The authors perform numerical continuation of these coupled equations (Eqs. 2–5) to map the system's behavior across varying coupling parameters ($\gamma_A$ and $\chi$). To validate the theory, they apply the model to experimental data from zebrafish embryos, specifically analyzing cell-cell contact angles in the blastoderm. They utilize simulation-based inference to estimate parameters from fluorescence microscopy images of wildtype and silberblick mutants (which have disrupted adhesion regulation).

Key Contributions and Results

1. Shape Bistability via Positive Feedback:
   The study identifies a regime of shape bistability driven by positive mechanochemical feedback. When adaptive adhesion increases, contact areas expand, which amplifies received signals, further increasing adhesion. This creates two coexisting stable configurations:

   • A weakly adhesive state with small contact areas and low internal states.
   • A strongly adhesive state with large contact areas and high internal states.
     This regime is bounded by saddle-node (SN) bifurcation lines originating from a codimension-2 cusp point.

2. Experimental Validation in Zebrafish:
   Applying the theory to zebrafish blastoderm data, the authors find that wildtype embryos operate near the critical cusp point of this bistable regime. The inferred parameters predict a switch from high-contact to low-contact configurations at approximately 50–60 $\mu$m above the tissue margin. This spatial transition aligns with the size of the subsequently forming rigid tissue region.

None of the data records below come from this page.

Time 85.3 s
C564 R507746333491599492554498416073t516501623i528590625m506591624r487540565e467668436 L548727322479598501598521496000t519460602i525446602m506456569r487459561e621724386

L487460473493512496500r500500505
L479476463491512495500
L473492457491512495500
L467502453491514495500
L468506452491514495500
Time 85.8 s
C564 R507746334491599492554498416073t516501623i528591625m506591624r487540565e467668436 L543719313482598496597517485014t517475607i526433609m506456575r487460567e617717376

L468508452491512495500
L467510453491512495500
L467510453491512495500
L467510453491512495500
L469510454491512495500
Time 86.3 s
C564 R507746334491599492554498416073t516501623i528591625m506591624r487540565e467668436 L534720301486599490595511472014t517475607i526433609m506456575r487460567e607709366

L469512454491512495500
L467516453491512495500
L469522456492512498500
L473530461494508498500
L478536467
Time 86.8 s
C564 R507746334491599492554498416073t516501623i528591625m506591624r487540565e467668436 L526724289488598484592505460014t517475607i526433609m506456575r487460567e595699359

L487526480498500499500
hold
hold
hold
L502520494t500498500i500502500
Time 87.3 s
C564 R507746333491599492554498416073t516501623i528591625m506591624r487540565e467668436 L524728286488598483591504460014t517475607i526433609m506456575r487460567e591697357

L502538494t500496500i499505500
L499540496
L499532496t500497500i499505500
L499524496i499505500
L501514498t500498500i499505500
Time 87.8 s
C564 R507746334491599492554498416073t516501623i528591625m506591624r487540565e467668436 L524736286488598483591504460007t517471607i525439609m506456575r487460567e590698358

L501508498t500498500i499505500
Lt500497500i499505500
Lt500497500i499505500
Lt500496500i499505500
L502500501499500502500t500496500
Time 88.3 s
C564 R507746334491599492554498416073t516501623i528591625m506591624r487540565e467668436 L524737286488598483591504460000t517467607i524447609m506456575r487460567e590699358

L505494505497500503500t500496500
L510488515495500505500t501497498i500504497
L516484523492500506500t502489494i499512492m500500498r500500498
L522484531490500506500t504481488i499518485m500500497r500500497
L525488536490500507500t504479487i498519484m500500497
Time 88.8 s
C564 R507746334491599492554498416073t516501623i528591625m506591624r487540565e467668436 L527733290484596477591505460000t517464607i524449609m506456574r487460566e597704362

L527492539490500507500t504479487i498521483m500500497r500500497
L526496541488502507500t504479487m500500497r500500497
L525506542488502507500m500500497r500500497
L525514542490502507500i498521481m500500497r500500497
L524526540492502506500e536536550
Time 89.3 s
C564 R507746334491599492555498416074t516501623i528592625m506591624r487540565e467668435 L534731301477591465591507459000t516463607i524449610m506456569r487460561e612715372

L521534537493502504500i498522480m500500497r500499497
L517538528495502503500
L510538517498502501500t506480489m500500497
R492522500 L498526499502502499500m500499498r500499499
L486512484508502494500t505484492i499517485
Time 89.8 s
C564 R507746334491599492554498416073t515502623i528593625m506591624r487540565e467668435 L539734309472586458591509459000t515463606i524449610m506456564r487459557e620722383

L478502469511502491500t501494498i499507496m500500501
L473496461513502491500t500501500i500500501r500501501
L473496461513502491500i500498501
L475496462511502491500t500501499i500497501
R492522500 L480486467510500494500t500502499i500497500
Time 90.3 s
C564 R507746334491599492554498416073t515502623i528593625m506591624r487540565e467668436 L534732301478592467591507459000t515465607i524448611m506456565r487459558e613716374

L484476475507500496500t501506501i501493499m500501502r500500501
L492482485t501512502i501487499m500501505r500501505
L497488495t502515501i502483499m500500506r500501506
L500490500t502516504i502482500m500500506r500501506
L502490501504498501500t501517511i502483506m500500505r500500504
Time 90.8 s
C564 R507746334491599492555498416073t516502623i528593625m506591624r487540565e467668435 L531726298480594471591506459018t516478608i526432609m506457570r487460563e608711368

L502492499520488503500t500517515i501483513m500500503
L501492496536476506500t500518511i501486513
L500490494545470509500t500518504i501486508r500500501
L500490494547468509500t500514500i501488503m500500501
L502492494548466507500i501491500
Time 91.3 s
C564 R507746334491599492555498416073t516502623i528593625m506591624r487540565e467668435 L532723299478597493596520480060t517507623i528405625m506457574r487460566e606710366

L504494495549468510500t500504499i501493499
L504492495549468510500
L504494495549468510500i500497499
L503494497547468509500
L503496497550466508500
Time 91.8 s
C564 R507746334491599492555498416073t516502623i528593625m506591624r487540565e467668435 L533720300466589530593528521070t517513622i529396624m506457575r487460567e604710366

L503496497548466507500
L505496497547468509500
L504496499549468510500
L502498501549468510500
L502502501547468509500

In contrast, silberblick mutants, which exhibit reduced adaptive tension, lose this adaptive behavior, confirming the regulatory role of mechanochemical interactions in developmental patterning.

3. Symmetry-Breaking via Mutual Inhibition:
   When droplets exchange mutually inhibitory signals (e.g., Delta-Notch dynamics), the adaptive contact dynamics promote spontaneous symmetry-breaking. The transient expansion of contact area lowers the threshold susceptibility required for symmetry-breaking, allowing initially small differences between interacting units to diverge into distinct low- and high-value steady states.

4. Tunable Self-Sustained Oscillations:
   For large adaptive adhesion coefficients, the system exhibits self-sustained oscillations of droplet shapes and internal states. These oscillations arise from a competition between shape dynamics and symmetry-breaking: increased contact area drives inhibition, leading to negative feedback.

   • The oscillatory regime is bounded by Hopf (H) and saddle-heteroclinic (SHET) bifurcation lines.
   • Near the SHET line, the system exhibits excitability, where perturbations trigger large, transient increases in contact area followed by symmetry-breaking.
   • As parameters shift, oscillations transition from relaxation-type (spiking) to sinusoidal waveforms.
   • The onset of oscillations depends on the Hill coefficient ($h$) of the response function; strong adaptive adhesion can lower the threshold for oscillations even at smaller Hill coefficients ($h \ge 3$).

Significance and Claims
The paper claims to uncover novel mechanisms for physical signal processing through shape adaptation in soft active materials. By establishing a minimal paradigm, the authors demonstrate that coupling between droplet geometry and contact-dependent signals can generate a rich variety of temporal dynamics—including bistability, robust symmetry-breaking, excitability, and tunable oscillations—with minimal degrees of freedom.

The work suggests that positive shape-adaptive feedback is a critical mechanism aiding tissue boundary formation during development, as evidenced by the zebrafish embryo data. Furthermore, the findings imply that geometry-dependent feedback can self-organize multicellular structures and program distinct cell fates. The authors posit that these principles will enable the discovery of new collective phenomena in active signal-processing materials, where mechanical feedback drives spontaneous patterning and wave dynamics. The study highlights that the phase space of adaptive materials is fundamentally shaped by the interplay between response nonlinearity and geometry-dependent nonlinearity.